Tuesday, December 19, 2006

What Christmas Isn’t

The lights-up started weeks before Christmas at a downtown shopping belt. It’s that phenomenal time of the year again, the unabashed commercialization of Christmas in the name of the birth of Jesus Christ.

It is arguably the biggest economic stimulus (apart from the 'great' singapore sale?) for the country and retailers set aside big budgets to outdo each other dressing up their stores. Typically, sales figures appreciate dramatically before the year bids adieu. It is no coincidence that shoppers are in a veritable whirl of unbridled consumerism and most people end up with a disorder of sorts – the ‘presents-I-don’t need’ and ‘what to do with white elephants?’ syndrome. Nancy Reagan had a solution when she was first lady at the white house; she recycled them. After all, material gifts given her couldn’t have been cheap stuffs given her position as the President’s wife. To me, it makes sense to reduce economic wastage. Think how what was spent could have gone to help the poor and needy instead.

Caught up the merriment, the fact that the origin of Christmas is pagan is irrelevant to most Christians let alone the absence of biblical support for the celebration of the birth of Christ as an annual event. “Christmas’ and ‘Nativity’ are words not found in the Bible. And the choice of Dec-25 as the commemorative date is at odds with reality - shepherds keeping watch over their sheep by night in the cold of winter?

To reiterate, the birth of Christ was and is just a recorded event in the Bible without the commission to Christians to turn it into a festivity. When Jesus was borne, the birth of Christ was done with, mission accomplished! Yet many churches fall into the lure of the commercial trappings of Christmas as an annual party celebration when they should be setting their horizon on the next coming of the Messiah.

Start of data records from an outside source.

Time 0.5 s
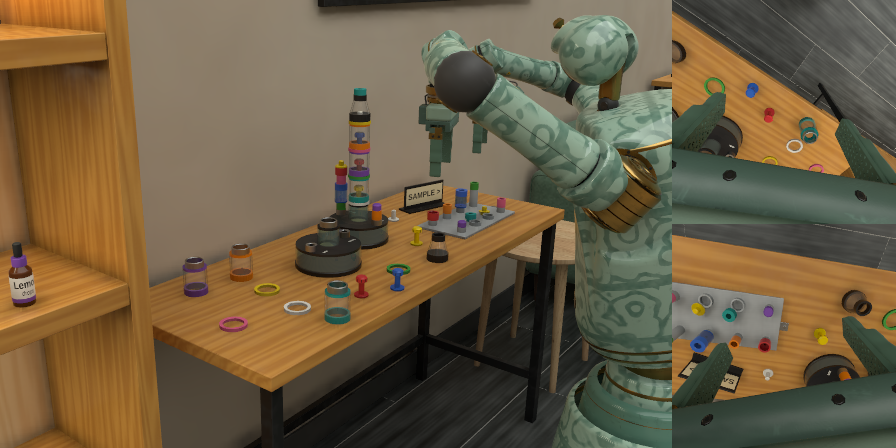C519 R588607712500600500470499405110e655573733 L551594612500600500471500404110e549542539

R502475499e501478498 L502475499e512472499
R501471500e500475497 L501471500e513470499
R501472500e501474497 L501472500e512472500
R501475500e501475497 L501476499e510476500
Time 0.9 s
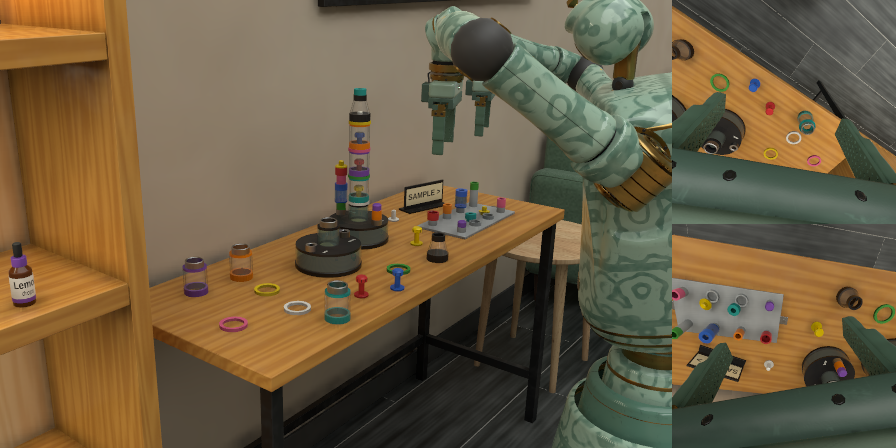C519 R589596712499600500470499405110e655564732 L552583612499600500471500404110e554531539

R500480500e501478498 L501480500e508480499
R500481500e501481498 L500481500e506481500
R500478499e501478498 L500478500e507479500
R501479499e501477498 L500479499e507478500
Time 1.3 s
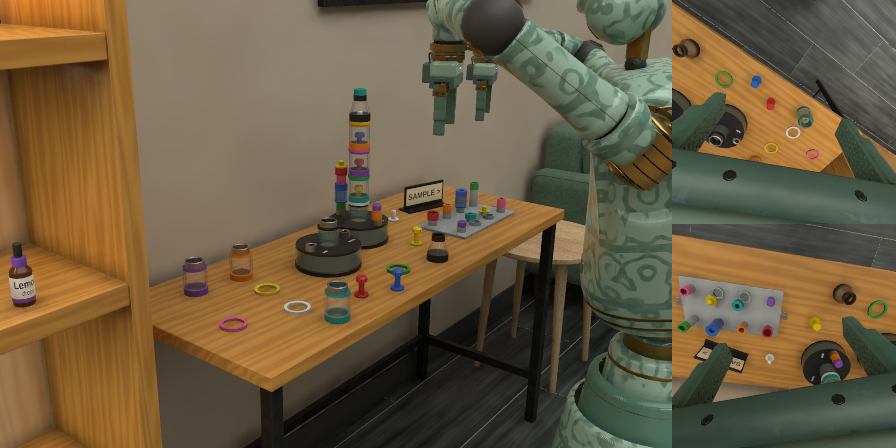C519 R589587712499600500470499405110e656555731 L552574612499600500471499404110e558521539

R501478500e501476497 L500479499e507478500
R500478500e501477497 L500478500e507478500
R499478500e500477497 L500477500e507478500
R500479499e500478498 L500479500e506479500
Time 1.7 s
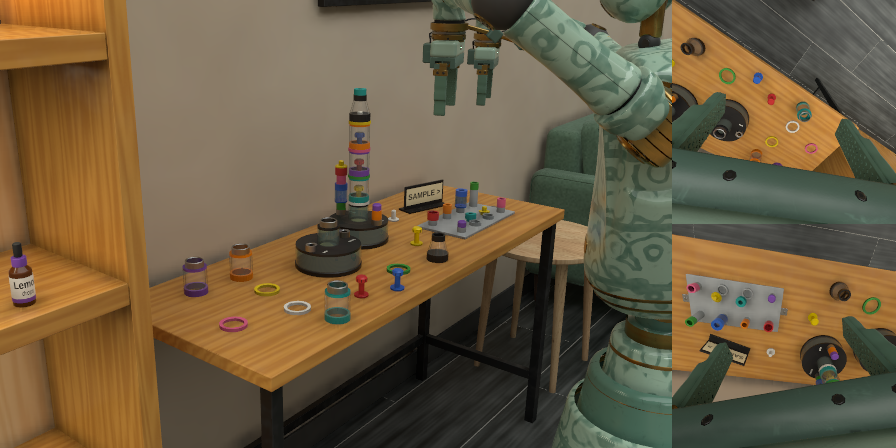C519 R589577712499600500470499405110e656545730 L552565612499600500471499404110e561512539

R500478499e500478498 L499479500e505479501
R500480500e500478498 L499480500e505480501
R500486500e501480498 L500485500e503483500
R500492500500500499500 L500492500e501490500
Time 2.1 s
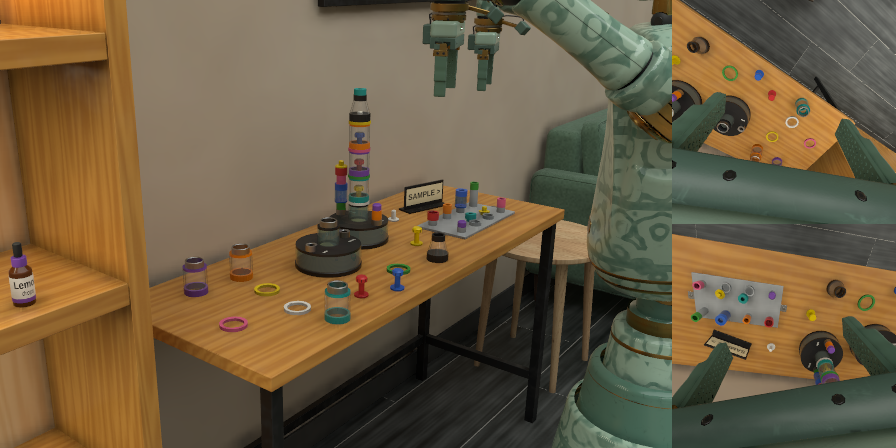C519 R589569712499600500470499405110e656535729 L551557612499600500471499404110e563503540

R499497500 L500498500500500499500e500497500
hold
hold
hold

As instructed in the Bible, Christians are to meet every first day of the week to break bread and drink wine in remembrance of the death and resurrection of Jesus Christ. “Do this in remembrance of me until I come again.” How many churches are faithful in adherence to what is so unequivocally stated in the Bible? Perhaps it is too much of a bother to do it every weekly whereas the Christmas affair is just once a year.